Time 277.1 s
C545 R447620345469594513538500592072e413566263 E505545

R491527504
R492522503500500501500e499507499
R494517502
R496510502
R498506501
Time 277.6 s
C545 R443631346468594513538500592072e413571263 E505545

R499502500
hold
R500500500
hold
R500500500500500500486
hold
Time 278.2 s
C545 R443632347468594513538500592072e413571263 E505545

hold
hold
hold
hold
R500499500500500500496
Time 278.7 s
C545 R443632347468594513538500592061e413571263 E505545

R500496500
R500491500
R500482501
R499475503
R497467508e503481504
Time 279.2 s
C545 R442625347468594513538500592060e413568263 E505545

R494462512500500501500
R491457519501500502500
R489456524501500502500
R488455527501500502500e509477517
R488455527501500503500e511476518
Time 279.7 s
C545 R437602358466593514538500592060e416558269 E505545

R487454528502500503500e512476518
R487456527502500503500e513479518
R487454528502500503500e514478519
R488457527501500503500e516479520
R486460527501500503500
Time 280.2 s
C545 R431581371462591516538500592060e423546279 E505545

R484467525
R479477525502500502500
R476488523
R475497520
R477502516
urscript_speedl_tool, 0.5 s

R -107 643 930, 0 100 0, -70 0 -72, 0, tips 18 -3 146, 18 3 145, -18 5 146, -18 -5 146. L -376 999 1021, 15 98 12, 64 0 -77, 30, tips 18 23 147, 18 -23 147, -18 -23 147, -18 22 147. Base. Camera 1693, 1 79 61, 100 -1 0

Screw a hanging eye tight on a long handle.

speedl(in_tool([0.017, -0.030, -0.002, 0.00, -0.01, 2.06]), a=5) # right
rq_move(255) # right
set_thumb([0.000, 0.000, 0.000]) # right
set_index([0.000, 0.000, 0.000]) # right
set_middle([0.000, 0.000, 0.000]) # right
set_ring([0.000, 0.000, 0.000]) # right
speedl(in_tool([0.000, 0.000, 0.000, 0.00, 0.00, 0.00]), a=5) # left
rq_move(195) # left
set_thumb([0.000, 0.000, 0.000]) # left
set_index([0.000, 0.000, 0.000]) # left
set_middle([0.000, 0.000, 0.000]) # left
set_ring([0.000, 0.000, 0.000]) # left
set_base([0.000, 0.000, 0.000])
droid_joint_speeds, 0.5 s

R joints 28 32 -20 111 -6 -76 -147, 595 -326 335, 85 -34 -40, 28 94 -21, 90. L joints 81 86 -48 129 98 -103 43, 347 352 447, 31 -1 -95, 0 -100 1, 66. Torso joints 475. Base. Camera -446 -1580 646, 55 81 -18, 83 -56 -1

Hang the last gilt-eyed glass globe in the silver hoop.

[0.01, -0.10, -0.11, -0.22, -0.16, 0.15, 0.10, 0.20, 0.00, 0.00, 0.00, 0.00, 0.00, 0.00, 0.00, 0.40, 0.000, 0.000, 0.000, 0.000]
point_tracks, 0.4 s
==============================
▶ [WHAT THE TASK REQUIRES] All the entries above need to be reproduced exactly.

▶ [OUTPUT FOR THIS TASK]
Time 277.1 s
C545 R447620345469594513538500592072e413566263 E505545

R491527504
R492522503500500501500e499507499
R494517502
R496510502
R498506501
Time 277.6 s
C545 R443631346468594513538500592072e413571263 E505545

R499502500
hold
R500500500
hold
R500500500500500500486
hold
Time 278.2 s
C545 R443632347468594513538500592072e413571263 E505545

hold
hold
hold
hold
R500499500500500500496
Time 278.7 s
C545 R443632347468594513538500592061e413571263 E505545

R500496500
R500491500
R500482501
R499475503
R497467508e503481504
Time 279.2 s
C545 R442625347468594513538500592060e413568263 E505545

R494462512500500501500
R491457519501500502500
R489456524501500502500
R488455527501500502500e509477517
R488455527501500503500e511476518
Time 279.7 s
C545 R437602358466593514538500592060e416558269 E505545

R487454528502500503500e512476518
R487456527502500503500e513479518
R487454528502500503500e514478519
R488457527501500503500e516479520
R486460527501500503500
Time 280.2 s
C545 R431581371462591516538500592060e423546279 E505545

R484467525
R479477525502500502500
R476488523
R475497520
R477502516
urscript_speedl_tool, 0.5 s

R -107 643 930, 0 100 0, -70 0 -72, 0, tips 18 -3 146, 18 3 145, -18 5 146, -18 -5 146. L -376 999 1021, 15 98 12, 64 0 -77, 30, tips 18 23 147, 18 -23 147, -18 -23 147, -18 22 147. Base. Camera 1693, 1 79 61, 100 -1 0

Screw a hanging eye tight on a long handle.

speedl(in_tool([0.017, -0.030, -0.002, 0.00, -0.01, 2.06]), a=5) # right
rq_move(255) # right
set_thumb([0.000, 0.000, 0.000]) # right
set_index([0.000, 0.000, 0.000]) # right
set_middle([0.000, 0.000, 0.000]) # right
set_ring([0.000, 0.000, 0.000]) # right
speedl(in_tool([0.000, 0.000, 0.000, 0.00, 0.00, 0.00]), a=5) # left
rq_move(195) # left
set_thumb([0.000, 0.000, 0.000]) # left
set_index([0.000, 0.000, 0.000]) # left
set_middle([0.000, 0.000, 0.000]) # left
set_ring([0.000, 0.000, 0.000]) # left
set_base([0.000, 0.000, 0.000])
droid_joint_speeds, 0.5 s

R joints 28 32 -20 111 -6 -76 -147, 595 -326 335, 85 -34 -40, 28 94 -21, 90. L joints 81 86 -48 129 98 -103 43, 347 352 447, 31 -1 -95, 0 -100 1, 66. Torso joints 475. Base. Camera -446 -1580 646, 55 81 -18, 83 -56 -1

Hang the last gilt-eyed glass globe in the silver hoop.

[0.01, -0.10, -0.11, -0.22, -0.16, 0.15, 0.10, 0.20, 0.00, 0.00, 0.00, 0.00, 0.00, 0.00, 0.00, 0.40, 0.000, 0.000, 0.000, 0.000]
point_tracks, 0.4 s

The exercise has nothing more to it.